In the study reported in this issue of Blood, the authors incorporated directionality into the classification of HLA-DPB1 TCE mismatches. Compared with HLA-DPB1 allele-matched pairs, noncore permissive mismatch pairs showed significantly higher risk of acute GVHD and significantly reduced risk of relapse, but there were no significant differences in the risk of acute GVHD and relapse between core permissive mismatch and allele-matched pairs. When permissive and nonpermissive mismatch pairs were stratified into GVH and host-versus-graft (HVG) directions, both HVG and GVH nonpermissive mismatches were associated with an increased the risk of acute GVHD, although only nonpermissive GVH mismatches were associated with reduced relapse and increased nonrelapse mortality compared with allele-matched pairs. Among permissive mismatch pairs, noncore permissive GVH mismatches were associated with a lower risk of relapse and a higher risk of acute GVHD compared with allele-matched pairs. Meanwhile, neither core nor noncore mismatches were associated with nonrelapse mortality. The authors concluded that they have shown for the first time that directional noncore permissive GVH drives effective graft-versus-leukemia responses without a significant increase in nonrelapse mortality. This suggests that tailored unrelated donor selection should be a clinical priority for patients with hematological malignancies.

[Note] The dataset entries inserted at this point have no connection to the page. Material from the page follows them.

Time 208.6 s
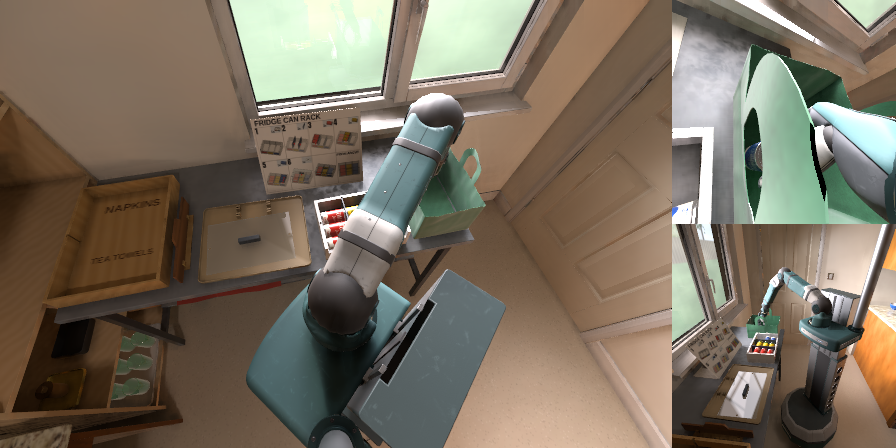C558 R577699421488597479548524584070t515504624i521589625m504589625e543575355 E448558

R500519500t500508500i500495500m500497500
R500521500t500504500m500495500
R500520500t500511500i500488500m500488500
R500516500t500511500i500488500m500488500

The novelty of this study lies in its incorporation of directionality into the classification of the HLA-DPB1 TCE model. Although further validation of this new model is needed, it may be applicable to unrelated donor selection according to patient risk, including patients with hematologic malignancies in terms of GVL efficacy and those with nonhematologic malignancies in terms of reduced risk of GVHD.

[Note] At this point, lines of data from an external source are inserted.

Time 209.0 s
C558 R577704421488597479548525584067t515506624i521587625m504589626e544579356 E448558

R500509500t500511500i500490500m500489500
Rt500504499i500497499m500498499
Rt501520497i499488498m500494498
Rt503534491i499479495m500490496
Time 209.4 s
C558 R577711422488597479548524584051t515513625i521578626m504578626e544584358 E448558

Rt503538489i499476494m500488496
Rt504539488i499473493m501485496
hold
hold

Because it is insufficient to predict the transplant outcomes associated with HLA-DPB1 mismatch using a single mismatch model, a new donor-selection tool that integrates the TCE model with the expression model has recently been reported.¹⁰ In the future, it will be necessary to integrate the updated TCE model into all relevant analyses.

Conflict-of-interest disclosure: S.M. declares no competing financial interests.